Critical role of the endocannabinoid system in the regulation of food intake and energy metabolism, with phylogenetic, developmental, and pathophysiological implications.

The endocannabinoid system (ECS) consists of two receptors (CB(1) and CB(2)), several endogenous ligands (primarily anandamide and 2-AG), and over a dozen ligand-metabolizing enzymes. The ECS has deep phylogenetic roots and regulates many aspects of embryological development and homeostasis, including neuroprotection and neural plasticity, immunity and inflammation, apoptosis and carcinogenesis, pain and emotional memory, and the focus of this review: hunger, feeding, and metabolism. The ECS controls energy balance and lipid metabolism centrally (in the hypothalamus and mesolimbic pathways) and peripherally (in adipocytes and pancreatic islet cells), acting through numerous anorexigenic and orexigenic pathways (e.g., ghrelin, leptin, orexin, adiponectin, endogenous opioids, and corticotropin-releasing hormone). Obesity leads to excessive endocannabinoid production by adipocytes, which drives CB(1) in a feed-forward dysfunction.
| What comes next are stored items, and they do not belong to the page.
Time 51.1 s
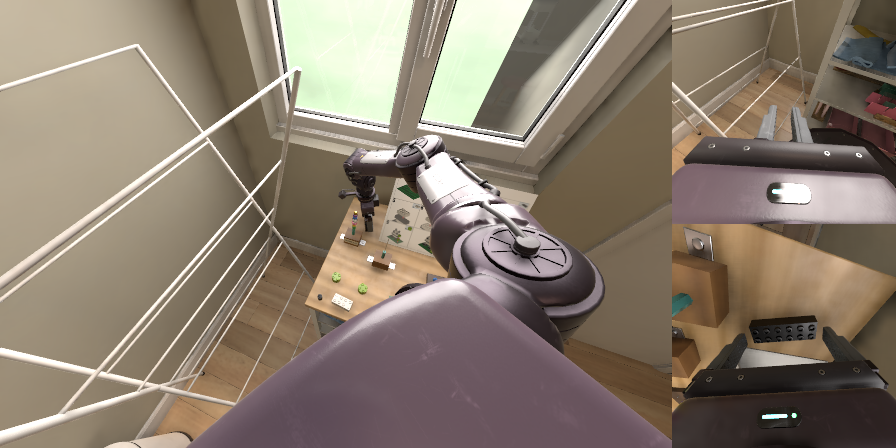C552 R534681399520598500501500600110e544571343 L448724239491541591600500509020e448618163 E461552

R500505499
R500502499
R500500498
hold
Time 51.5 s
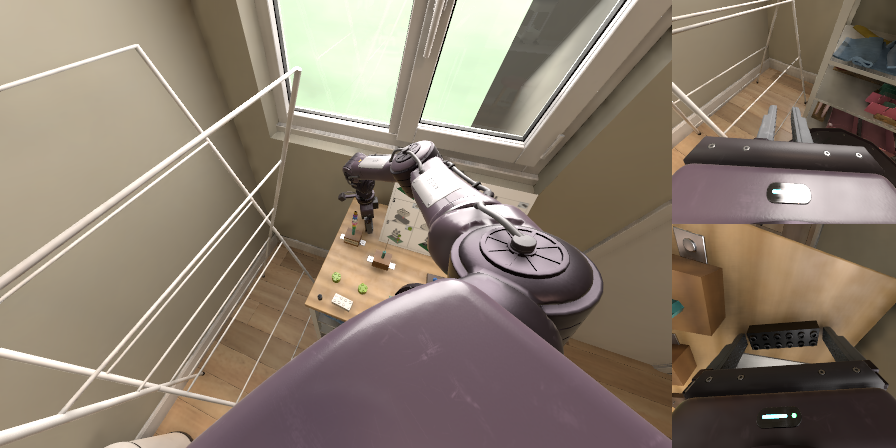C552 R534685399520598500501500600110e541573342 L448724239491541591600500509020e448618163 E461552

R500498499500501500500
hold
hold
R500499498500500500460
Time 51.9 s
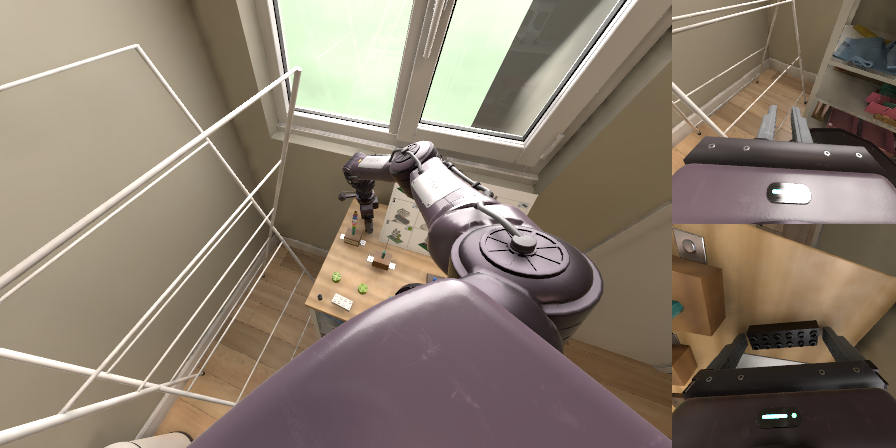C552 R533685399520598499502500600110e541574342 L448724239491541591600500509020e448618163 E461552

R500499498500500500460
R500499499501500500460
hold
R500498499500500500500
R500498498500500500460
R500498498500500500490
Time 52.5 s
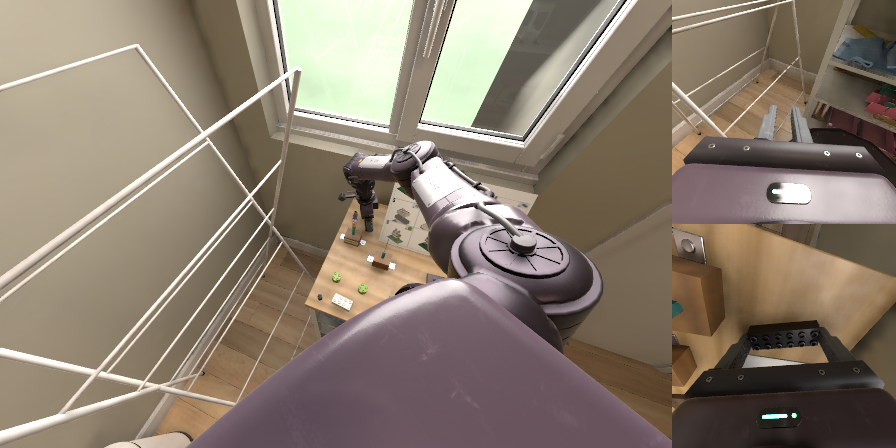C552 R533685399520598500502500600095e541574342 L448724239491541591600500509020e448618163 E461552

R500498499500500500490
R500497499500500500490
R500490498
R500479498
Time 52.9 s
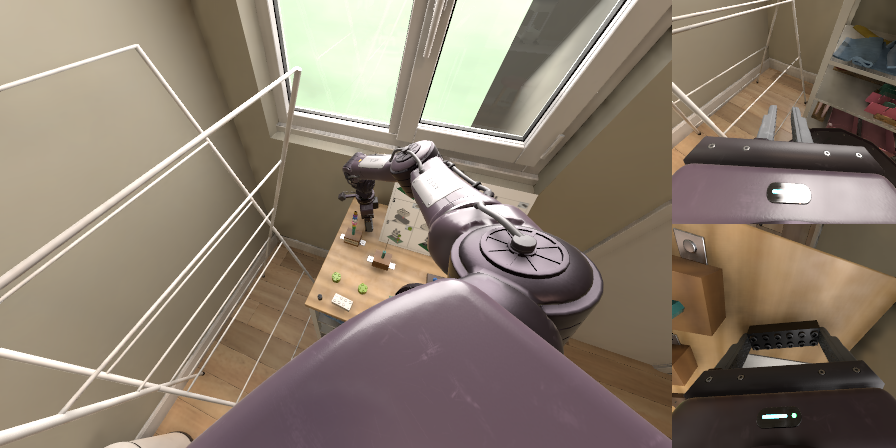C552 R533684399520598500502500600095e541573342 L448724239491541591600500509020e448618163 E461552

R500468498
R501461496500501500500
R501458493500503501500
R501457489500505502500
Phylogenetic research suggests the genes for endocannabinoid enzymes, especially DAGLalpha and NAPE-PLD, may harbor mildly deleterious alleles that express disease-related phenotypes. Several CB(1) inverse agonists have been developed for the treatment of obesity, including rimonabant, taranabant, and surinabant. These drugs are efficacious at reducing food intake as well as abdominal adiposity and cardiometabolic risk factors. However, given the myriad beneficial roles of the ECS, it should be no surprise that systemic CB(1) blockade induces various adverse effects. Alternatives to systemic blockade include CB(1) partial agonists, pleiotropic drugs, peripherally restricted antagonists, allosteric antagonists, and endocannabinoid ligand modulation. The ECS offers several discrete targets for the management of obesity and its associated cardiometabolic sequelae.